Mieszkańcy Whānau przyłączają się do Czarnych Paproci

biegowelove.pl 2 miesięcy temu

W obliczu zbliżającej się emerytury rodzina Portii Woodman-Wickliffe zebrała się w Paryżu, aby obejrzeć jej grę na ostatnich igrzyskach olimpijskich.

„Naprawdę chcemy, żeby to było wyjątkowe dla Portii i wyjątkowe dla Black Ferns” – powiedział jej dumny ojciec, Kawhinah Woodman.

„Byli bardzo dobrzy w przenoszeniu aspiracji whānau i Aotearoa na swoje zawody”.

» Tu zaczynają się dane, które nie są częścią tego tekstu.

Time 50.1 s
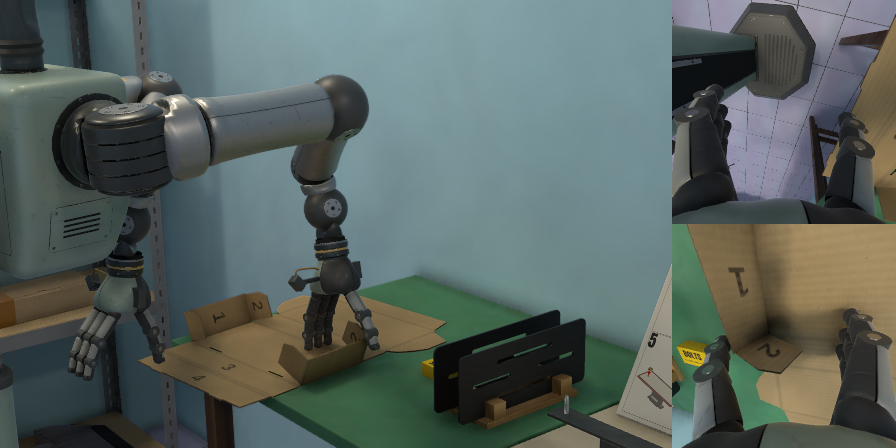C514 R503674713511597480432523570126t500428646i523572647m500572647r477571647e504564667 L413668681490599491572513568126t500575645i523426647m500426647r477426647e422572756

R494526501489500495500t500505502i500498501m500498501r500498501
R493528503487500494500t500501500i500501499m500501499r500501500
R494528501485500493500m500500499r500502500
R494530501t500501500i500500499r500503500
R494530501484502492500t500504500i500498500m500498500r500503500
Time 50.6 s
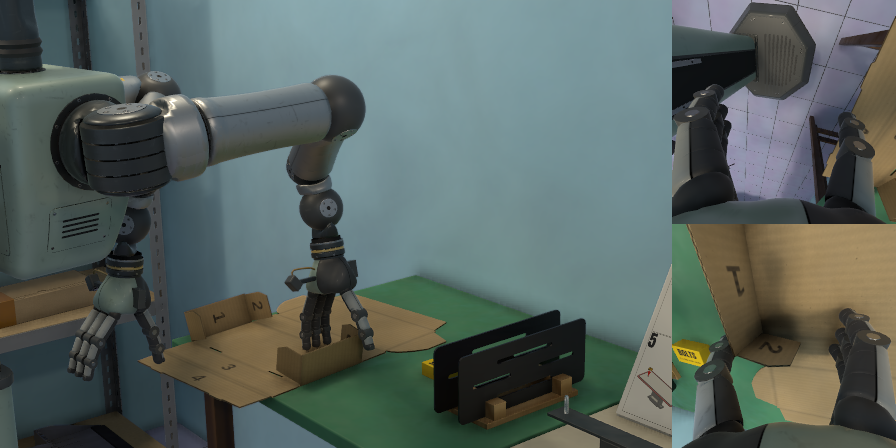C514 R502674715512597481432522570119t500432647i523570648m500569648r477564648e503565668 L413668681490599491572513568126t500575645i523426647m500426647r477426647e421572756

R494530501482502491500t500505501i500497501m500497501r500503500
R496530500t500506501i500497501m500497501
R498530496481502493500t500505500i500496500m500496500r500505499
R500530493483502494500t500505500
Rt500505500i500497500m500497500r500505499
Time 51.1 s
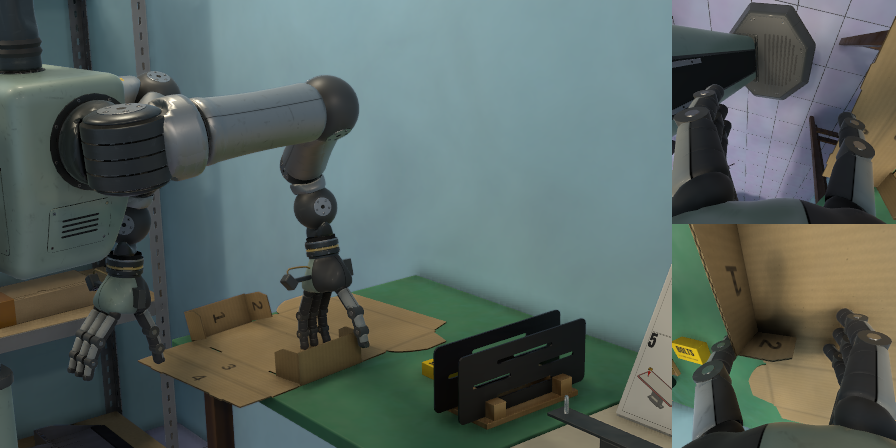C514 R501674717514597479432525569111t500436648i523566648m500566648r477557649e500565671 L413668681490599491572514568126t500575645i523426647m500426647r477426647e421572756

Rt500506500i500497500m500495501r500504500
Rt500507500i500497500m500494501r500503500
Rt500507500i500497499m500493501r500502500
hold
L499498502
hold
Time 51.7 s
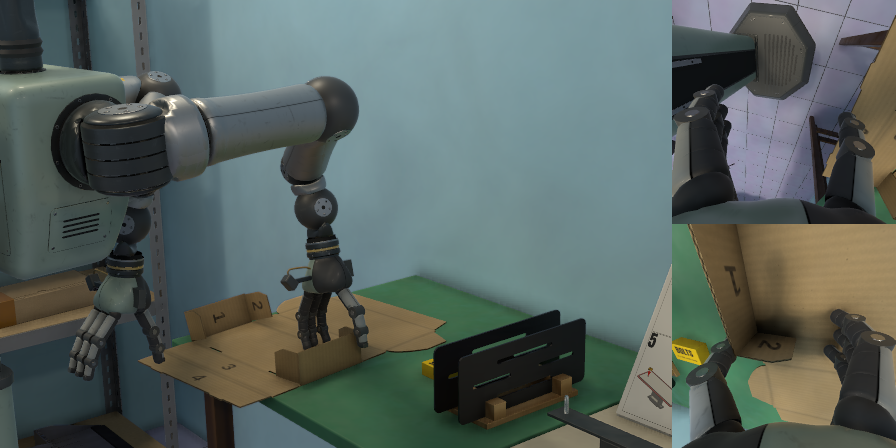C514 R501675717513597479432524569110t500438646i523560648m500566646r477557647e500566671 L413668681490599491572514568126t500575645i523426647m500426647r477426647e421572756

Ojciec Portii wzruszył się, gdy zapytano go, co dla niego i jego rodziny znaczy pobyt we Francji. Pojechali na Igrzyska Olimpijskie w Rio w 2016 r., aby jej kibicować, ale pandemia oznaczała, iż ​​musieli z daleka patrzeć, jak ona i jej zespół zdobywają złoto na Igrzyskach Olimpijskich w Tokio w 2020 r.

„Być tu ponownie, aby podzielić się tą szansą z innymi rodzinami, którą poznaliśmy podczas Mistrzostw Świata i trzech wydarzeń olimpijskich.

„Byliśmy bardzo szczęśliwi i podekscytowani, iż tu jesteśmy.”

Przed meczami otwarcia Black Ferns Woodmans połączyli siły z rodziną współkapitan drużyny Sarah Hairini, aby przedostać się przez metro w drodze na stadion. Obie grupy rodzin płynnie poruszały się po sieci tuneli, ubrane w czarno-białe stroje, a wielu z nich nosiło na plecach Drwalów i Herini.

Mąż Sarah Hairini, Connor, prezentuje podkoszulki szyte na miarę. (Źródło: T. Carrere)

Conor Hairini, mąż Sary, prezentuje szyty na miarę czarny top i biały dół, które po przekątnej oddziela podkoszulek we wzór paproci. Imię „Herini” pojawia się jako przedłużone nad cyfrą pięć.

„Powiedział, iż jest nas około 20 osób i nosimy te podkoszulki. Więc tak, mamy dobrą załogę, dobry zespół, wielu przyjaciół i rodzinę. Jesteśmy gotowi do pracy”.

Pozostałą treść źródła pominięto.